Conclusion: The Physicist Who Drew the Map
Howard Pattee never solved the origin of life. He never built a living system in a test tube. But he did something harder: he stopped the question from collapsing into mysticism on one side or reductionism on the other. He said, here is the architecture. These are the necessary physical conditions. Now go look.
He considered himself a physicist, not a biosemiotician—he wanted to know how you build a sign from molecules, not how you interpret molecules as signs.
Pattee drew the map. He gave us the necessary architecture: energy degeneracy, non‑integrable constraints, the epistemic cut, semantic closure. Without that map, we would still be waving our hands about “information” and “codes” without knowing what physical conditions make them possible.
But the thesis that life is interpretation—not just that life uses interpretation, but that interpretation is the specific material activity that distinguishes living from non‑living matter—goes further. It insists that interpretation is irreducibly temporal, historical, and error‑laden. The write‑read‑rewrite loop is not an extra feature; it is the form semantic closure takes when it actually runs. History is not stored beside the reader; the reader is its own accumulated history, written into chromatin, condensate composition, and the architecture of every molecular machine shaped by past readings. Error is not a malfunction of the cut; it is the engine that has been elaborating the cut for four billion years.
The condensates make all of this visible at the molecular level—a liquid droplet that reads, writes, and rewrites; that holds its own history in its composition; and that generates novelty through the very imperfection of its readings.
Pattee answered the question Pearson asked: what distinguishes the living from the lifeless? The architecture of interpretation. The condensates show us what that architecture looks like when it’s still liquid, still becoming. The question from here is not whether matter can interpret. It’s why we ever thought it couldn’t.
References
Pattee, H.H. (2001). “The Physics of Symbols: Bridging the Epistemic Cut.” Biosystems 60: 5–21. (The single clearest statement of the four‑part architecture.)
Deacon, T.W. (2012). Incomplete Nature: How Mind Emerged from Matter.

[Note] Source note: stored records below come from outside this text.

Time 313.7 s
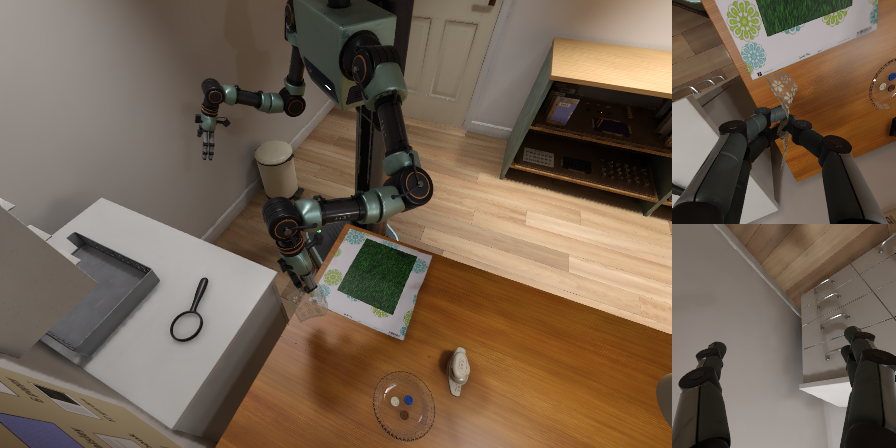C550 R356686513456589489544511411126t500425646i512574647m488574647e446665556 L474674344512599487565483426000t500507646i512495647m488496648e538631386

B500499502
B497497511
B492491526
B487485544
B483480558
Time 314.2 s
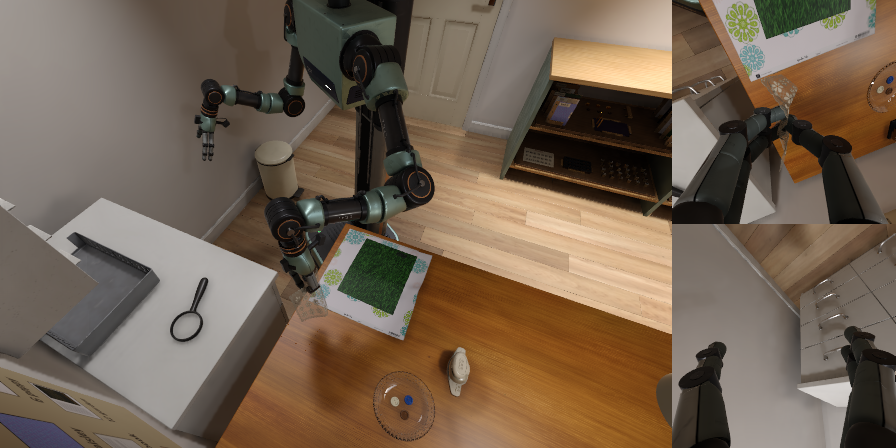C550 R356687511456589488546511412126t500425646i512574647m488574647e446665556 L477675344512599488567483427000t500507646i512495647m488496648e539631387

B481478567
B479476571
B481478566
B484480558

W.W. Norton. (The most sustained attempt to bootstrap semantic closure from thermodynamic processes.)
Hoffmeyer, J. (2008). Biosemiotics: An Examination into the Signs of Life and the Life of Signs. University of Scranton Press. (The evolutionary logic of semiotic freedom.)
Barbieri, M. (2003). The Organic Codes: An Introduction to Semantic Biology. Cambridge University Press. (The formal theory of biological codes as physical artifacts.)

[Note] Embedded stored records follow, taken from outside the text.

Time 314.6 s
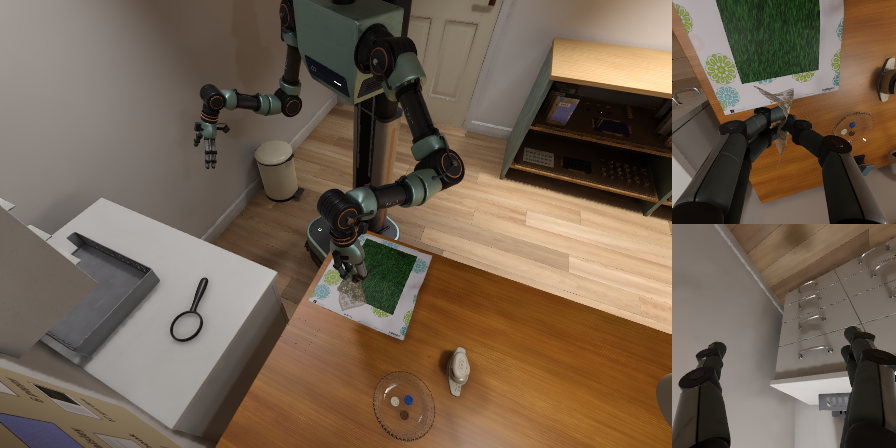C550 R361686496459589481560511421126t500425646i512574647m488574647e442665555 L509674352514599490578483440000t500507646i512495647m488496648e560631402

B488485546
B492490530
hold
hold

Newman, S.A. & Sarkar, S. (2025). “Biology and Physics.” Encyclopedia of Philosophy of Science. (The argument that condensates represent a new form of matter.)





It's worth noting that there will be a symposium in October to celebrate Howard Pattee's 100th birthday. It will feature talks by many of his former students and collaborators. The date is October 15th and the venue is Binghamton University, where he taught for many years.